Before I had a chance to answer, Prudence leaned toward me.  “Margie, darling, I was wondering if you wanted to help me organize the Junior League fashion show.  I know decorating’s not your thing, but we could really use help addressing and stamping the invitations, and arranging for rentals.”

The Junior League again? I shot Blake a look, but he was focusing on arranging his napkin in his lap.  “Actually,” I said, “I’m really pretty busy right now.”  I had nothing against the Junior League Fashion Show. After all, it consumed my mother-in-law’s attention for fully half of each year, for which I was grateful. But I just wasn’t very interested in clothes or fancy events.  Or in the Junior League itself.

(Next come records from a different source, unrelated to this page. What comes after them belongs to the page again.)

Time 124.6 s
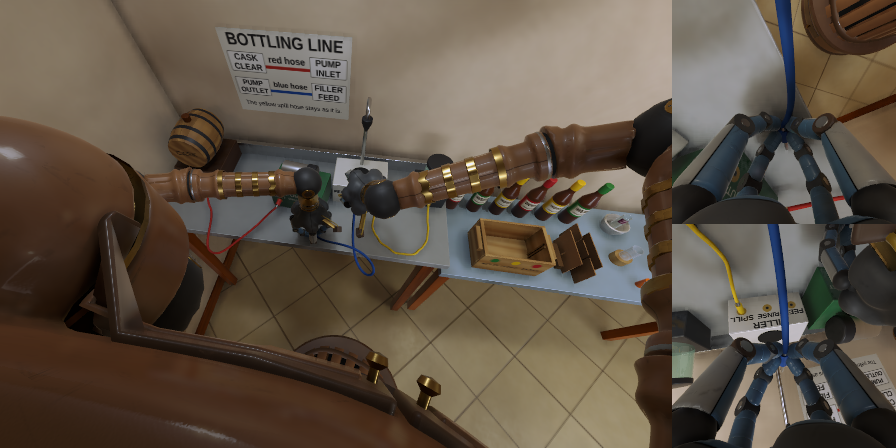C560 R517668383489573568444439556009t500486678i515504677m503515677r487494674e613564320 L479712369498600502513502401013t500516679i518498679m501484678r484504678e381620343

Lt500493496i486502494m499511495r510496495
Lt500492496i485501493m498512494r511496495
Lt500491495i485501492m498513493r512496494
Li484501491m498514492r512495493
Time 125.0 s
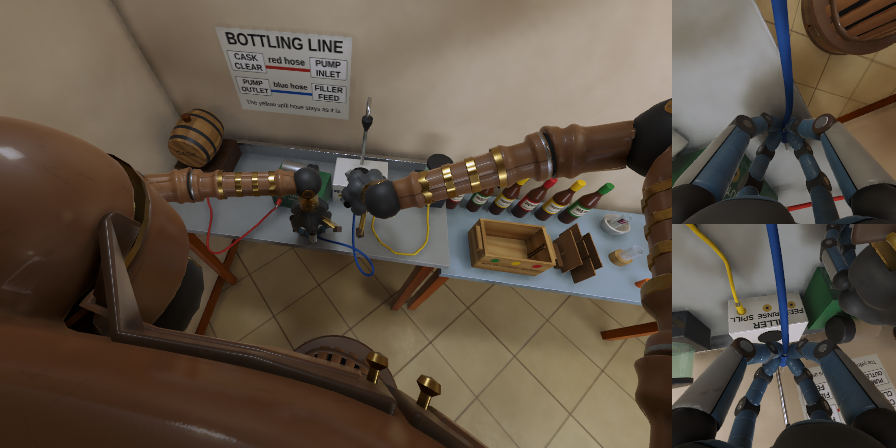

“It’ll be so much fun,” she said.  “Bitsy McEwan’s debuting her new line,” she said.  “All the profits go to charity, of course.”

“How nice,” I said. 

Blake perked up.  “She is?”  He turned to me.  “You should think about it, Margie.  It’s a good networking opportunity.  It could really help with my career.”  Of course.  In addition to being the president of the Junior League and a budding fashion designer, Bitsy McEwan was married to Herb McEwan, one of the founding partners of my husband’s law firm.